If you are a graduate and want to become a lawyer :
Step 1 : Prepare for Delhi University LLB exam which is a 3 year program which provides a graduation opportunity to those who want to study and practice law. Other than DU there are some other colleges like Jindal, Symbiosis etc which provide 3 year LLB course. Certainly, the Delhi University course has a prerequisite that one should have completed graduation in any field.
DU LLB program
Age limit – No age limit
Duration – 3 years
Criteria – Graduation in any Field
Step 2 and Step 3 are more or less the same as that of LLB of 5 years.
To practice Law anywhere in India :
One has to get registered into a State Bar Council on completion of LLB. As a prerequisite one required a provisional degree, character/attendance certificate. This prerequisite may vary from state to state.
Example, In Delhi State Bar, no exam but an interview is conducted. Upon Enrolling into any State Bar an enrollment number is provided. Likewise in other State Bar councils Exams may be conducted or another procedure may be adopted. Subsequently this enrollment number serves as identity which can be transferred anywhere in India. Consequently, Depending upon where you practice law your enrollment number is shifted.
Once you have done that you have to sit through National bar council exam to pass it. Further, the cut off is around 40. The test is an open book test. A graduate is required to pass the exam in 2 years. Otherwise, if Bar checks and finds one could be barred.
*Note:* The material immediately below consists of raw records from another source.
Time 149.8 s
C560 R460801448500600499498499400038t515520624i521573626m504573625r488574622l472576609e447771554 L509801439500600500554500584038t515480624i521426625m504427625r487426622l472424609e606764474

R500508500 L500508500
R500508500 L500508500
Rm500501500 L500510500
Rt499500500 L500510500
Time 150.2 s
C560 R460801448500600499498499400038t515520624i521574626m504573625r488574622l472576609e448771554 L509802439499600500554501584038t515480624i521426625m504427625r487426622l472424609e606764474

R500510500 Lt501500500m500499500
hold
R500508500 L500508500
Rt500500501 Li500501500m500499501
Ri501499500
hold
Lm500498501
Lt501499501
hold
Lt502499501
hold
Upon Clearing AIBE (All India Bar Exam) you are awarded a license. This enables you to practice law anywhere in India. To sum up, that enrollment no. which was assigned to you upon joining State Bar is your identity even if you plan to relocate in India, where ever you choose to go that enrollment no. serves as your identity – A Lawyer.
Essentially, there are two routes one can take when one decides to become a lawyer. First as a student studying in school you can plan out your career in it. Second, even after or during your graduation if you feel that becoming a lawyer is your calling then there is a 3 year LLB program where you can start from.
To sum up, becoming a lawyer is not very tough but realizing early on certainly presents advantage.